- Born: John Wilfred Manning 12 October 1928 Auckland, New Zealand
- Died: 8 October 2021 (aged 92) Auckland, New Zealand
- Education: University of Auckland
- Occupation: Architect
- Awards: 2011 Gold Medal of the New Zealand Institute of Architects.
- Practice: Thorpe, Cutter, Pickmere & Douglas Manning Mitchell Manning and Associates Group Architects

= Jack Manning (architect) =

New Zealand architect (1928–2021)

John Wilfred Manning (12 October 1928 – 8 October 2021) was a New Zealand architect from Auckland. He is well known for a wide variety of designs including houses (particularly his own house at Stanley Bay, Cathcart House (Te Kāhui Whaihanga New Zealand Institute of Architects (NZIA) Supreme Award 2006), and large commercial buildings. He was a fellow of the NZIA and was the recipient of its highest honour, the Gold Medal, in 2011.

==Early life==
Manning was born on 12 October 1928. He grew up in Devonport and Takapuna, and was educated at St Peter's College, Auckland.

==Projects==
Manning's many projects include three which are particularly prominent.
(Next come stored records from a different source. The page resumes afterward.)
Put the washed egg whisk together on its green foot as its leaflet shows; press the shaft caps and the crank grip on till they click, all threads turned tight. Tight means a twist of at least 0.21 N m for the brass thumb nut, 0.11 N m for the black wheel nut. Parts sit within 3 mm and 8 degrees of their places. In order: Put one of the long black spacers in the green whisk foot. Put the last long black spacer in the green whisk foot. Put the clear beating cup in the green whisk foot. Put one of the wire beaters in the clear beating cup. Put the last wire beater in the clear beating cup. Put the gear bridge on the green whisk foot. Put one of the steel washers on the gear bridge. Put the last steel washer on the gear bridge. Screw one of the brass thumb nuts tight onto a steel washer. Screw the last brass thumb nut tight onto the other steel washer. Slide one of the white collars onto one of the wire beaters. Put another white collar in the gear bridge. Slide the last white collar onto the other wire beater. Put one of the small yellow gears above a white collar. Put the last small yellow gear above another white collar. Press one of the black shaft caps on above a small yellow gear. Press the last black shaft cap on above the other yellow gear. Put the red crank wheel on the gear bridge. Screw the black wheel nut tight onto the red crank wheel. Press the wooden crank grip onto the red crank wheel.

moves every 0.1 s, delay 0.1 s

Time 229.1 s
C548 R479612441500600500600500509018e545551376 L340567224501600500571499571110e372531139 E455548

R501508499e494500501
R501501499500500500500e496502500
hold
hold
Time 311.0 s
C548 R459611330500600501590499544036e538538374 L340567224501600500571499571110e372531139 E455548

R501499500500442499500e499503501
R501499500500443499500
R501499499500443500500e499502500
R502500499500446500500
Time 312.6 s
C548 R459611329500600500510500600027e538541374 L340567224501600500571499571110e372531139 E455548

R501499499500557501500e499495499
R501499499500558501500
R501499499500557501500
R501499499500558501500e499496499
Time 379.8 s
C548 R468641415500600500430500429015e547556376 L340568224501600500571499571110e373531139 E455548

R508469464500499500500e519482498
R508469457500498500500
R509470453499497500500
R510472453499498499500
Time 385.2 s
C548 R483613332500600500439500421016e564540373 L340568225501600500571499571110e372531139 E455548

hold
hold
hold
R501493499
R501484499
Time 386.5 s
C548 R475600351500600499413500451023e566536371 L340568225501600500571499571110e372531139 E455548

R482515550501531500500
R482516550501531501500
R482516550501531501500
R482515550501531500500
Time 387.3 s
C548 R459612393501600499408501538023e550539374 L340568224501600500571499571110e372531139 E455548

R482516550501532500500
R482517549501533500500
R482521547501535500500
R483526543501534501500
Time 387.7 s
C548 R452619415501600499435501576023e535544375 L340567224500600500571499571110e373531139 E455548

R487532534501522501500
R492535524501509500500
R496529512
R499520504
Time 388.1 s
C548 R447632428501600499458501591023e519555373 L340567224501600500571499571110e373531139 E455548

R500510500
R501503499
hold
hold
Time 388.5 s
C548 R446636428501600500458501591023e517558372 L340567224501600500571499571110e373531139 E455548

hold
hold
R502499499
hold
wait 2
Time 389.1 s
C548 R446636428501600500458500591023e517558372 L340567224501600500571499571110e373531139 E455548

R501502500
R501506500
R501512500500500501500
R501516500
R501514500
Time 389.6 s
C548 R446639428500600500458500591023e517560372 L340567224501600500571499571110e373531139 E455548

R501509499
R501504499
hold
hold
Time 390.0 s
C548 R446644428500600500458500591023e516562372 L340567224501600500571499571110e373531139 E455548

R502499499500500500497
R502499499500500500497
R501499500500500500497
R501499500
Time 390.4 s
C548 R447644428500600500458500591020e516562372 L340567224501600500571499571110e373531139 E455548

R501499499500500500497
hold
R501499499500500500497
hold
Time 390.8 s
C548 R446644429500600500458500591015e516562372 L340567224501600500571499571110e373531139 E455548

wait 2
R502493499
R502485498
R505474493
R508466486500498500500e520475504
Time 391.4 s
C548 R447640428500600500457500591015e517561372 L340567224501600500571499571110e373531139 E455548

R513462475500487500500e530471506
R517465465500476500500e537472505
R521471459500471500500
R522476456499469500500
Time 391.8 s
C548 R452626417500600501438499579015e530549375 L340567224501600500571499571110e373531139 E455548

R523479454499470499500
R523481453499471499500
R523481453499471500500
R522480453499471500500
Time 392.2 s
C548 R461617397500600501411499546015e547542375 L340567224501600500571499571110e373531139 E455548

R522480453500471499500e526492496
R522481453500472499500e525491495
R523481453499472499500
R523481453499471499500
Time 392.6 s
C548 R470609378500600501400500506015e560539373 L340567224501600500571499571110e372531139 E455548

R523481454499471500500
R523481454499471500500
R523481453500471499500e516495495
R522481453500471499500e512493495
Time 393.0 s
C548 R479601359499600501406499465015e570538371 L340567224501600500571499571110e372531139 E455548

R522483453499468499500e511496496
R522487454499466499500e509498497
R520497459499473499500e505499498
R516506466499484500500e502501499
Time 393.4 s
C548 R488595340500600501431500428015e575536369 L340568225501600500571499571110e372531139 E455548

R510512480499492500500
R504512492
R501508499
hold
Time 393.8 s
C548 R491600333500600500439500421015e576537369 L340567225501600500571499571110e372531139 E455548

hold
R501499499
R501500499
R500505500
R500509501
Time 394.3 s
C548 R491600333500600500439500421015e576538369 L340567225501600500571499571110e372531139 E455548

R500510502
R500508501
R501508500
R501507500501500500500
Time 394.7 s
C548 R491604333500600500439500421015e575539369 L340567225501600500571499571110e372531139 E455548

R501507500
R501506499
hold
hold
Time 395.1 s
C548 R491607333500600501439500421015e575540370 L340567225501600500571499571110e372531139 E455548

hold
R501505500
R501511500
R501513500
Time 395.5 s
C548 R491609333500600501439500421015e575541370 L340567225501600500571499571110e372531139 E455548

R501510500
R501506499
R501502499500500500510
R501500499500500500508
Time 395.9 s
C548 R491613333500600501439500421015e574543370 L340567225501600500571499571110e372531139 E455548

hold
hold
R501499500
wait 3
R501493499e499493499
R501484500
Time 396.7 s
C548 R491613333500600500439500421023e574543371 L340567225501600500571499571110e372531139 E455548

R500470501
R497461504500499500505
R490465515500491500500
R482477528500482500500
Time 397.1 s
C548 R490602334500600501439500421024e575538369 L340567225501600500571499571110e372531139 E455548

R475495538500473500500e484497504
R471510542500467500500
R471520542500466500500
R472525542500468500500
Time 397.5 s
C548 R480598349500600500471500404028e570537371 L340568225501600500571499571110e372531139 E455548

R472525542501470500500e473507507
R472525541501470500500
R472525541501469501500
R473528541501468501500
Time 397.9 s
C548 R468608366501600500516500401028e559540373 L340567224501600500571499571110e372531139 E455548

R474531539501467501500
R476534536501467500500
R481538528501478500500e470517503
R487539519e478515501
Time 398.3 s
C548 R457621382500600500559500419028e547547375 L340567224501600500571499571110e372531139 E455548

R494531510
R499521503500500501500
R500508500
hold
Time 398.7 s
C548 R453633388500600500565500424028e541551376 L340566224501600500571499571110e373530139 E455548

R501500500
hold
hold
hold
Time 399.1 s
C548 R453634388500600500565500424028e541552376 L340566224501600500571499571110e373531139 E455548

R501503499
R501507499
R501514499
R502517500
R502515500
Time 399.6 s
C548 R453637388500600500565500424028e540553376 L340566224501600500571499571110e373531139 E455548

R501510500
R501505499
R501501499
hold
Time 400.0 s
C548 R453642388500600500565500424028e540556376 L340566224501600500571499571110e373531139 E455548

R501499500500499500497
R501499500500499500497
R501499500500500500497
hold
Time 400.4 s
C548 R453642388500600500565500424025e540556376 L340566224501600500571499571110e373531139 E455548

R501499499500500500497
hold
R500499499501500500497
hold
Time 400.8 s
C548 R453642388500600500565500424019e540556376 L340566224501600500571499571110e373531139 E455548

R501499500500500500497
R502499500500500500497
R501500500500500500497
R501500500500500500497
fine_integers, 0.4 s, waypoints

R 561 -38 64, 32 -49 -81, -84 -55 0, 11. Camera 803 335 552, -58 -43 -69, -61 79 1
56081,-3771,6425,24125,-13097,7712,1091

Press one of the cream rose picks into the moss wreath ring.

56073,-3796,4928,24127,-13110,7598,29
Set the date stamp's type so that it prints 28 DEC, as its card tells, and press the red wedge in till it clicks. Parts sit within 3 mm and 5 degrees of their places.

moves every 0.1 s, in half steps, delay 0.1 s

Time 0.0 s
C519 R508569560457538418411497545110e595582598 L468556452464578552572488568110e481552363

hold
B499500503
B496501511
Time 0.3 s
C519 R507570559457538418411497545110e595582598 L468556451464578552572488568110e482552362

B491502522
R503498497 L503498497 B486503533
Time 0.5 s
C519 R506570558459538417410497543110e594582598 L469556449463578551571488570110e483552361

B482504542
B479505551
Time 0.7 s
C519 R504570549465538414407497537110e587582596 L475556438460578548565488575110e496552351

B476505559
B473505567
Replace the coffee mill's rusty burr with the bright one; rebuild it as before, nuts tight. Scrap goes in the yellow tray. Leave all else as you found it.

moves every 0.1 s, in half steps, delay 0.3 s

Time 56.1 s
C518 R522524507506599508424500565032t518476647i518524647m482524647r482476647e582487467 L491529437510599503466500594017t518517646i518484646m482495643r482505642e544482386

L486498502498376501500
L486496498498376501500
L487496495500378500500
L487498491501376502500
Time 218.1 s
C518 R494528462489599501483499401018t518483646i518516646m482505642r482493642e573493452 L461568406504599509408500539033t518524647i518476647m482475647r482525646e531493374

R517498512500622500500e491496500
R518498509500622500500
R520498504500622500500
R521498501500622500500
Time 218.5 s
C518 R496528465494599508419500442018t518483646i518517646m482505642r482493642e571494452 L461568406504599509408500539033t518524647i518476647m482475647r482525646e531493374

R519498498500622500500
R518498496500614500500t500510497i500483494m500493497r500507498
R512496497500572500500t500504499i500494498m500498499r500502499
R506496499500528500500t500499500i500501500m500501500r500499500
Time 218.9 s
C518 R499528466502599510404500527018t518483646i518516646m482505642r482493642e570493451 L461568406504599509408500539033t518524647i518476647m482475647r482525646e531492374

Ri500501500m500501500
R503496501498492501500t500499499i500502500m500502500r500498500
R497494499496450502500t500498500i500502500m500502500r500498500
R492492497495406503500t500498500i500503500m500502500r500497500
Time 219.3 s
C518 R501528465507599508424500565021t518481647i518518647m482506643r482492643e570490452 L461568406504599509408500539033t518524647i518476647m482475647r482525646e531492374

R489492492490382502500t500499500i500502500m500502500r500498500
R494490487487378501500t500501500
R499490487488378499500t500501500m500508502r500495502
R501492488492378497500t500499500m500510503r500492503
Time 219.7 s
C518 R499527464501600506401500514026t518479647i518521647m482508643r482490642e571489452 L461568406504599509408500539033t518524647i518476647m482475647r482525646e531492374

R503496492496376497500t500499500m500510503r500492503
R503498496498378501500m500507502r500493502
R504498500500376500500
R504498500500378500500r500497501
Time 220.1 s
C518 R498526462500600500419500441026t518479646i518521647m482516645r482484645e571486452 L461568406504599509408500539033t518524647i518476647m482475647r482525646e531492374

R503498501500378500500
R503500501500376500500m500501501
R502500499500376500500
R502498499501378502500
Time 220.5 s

===AMP Building, Auckland===
Manning designed one of the first Ludwig Mies van der Rohe style skyscrapers built in New Zealand, the AMP Building (1962 – Thorpe, Cutter, Pickmere & Douglas) on the corner of Queen and Victoria Streets, Auckland. Revolutionary features, for its time, include structure based on a concrete frame, sheathed with a curtain wall consisting of aluminium frames clad with stainless steel, and glazed with units of heat-absorbing glass and green opaque spandrels. The ground floor columns are clad with black ebony granite.

===Majestic Centre, Wellington===
The Majestic Centre (1989–1991), a large commercial complex is located close to, and visible from, Wellington's Civic Square. The Majestic Tower rises from Boulcott Street and is very prominent, especially at night when its horizontally spread fan of metal rods tipped with powerful light bulbs is illuminated. Its three-story podium, forming a street frontage to Willis Street, is split at midpoint by an open six-storied gallery linked to the base of the tower. The street frontage incorporates five distinct buildings: the Edwardian façade of Preston Meats; a newly inserted three-storeyed building of no particular quality; the massive central entry topped with a metal and glass canopy; and a flat granite surface glazed above, which finally slopes away to Dr Henry Pollen's House designed by William Turnbull whose style is exuberantly French Empire but built in wood. This great house is located on the corner site, moved down from further up Boulcott Street. On Willis St, granite colonnades, ended before Turnbull's house and leading to shops behind, providing pedestrian shelter along the frontage. The colonnades were subsequently built in.

===University of Auckland School of Music===
The School of Music (1980) (designed with David Mitchell) represents a departure from the Brutalist norm of that period, although in a completely different post-modernist style. The building won the NZIA supreme national award in 1986, and in 2013 received an enduring architecture award from the NZIA.

===Other projects===
- Auckland Central Library
- Auckland College of Education, Epsom, Auckland
- Cathcart House
- Manning House

==Later life==
Manning died on 8 October 2021, aged 92 years.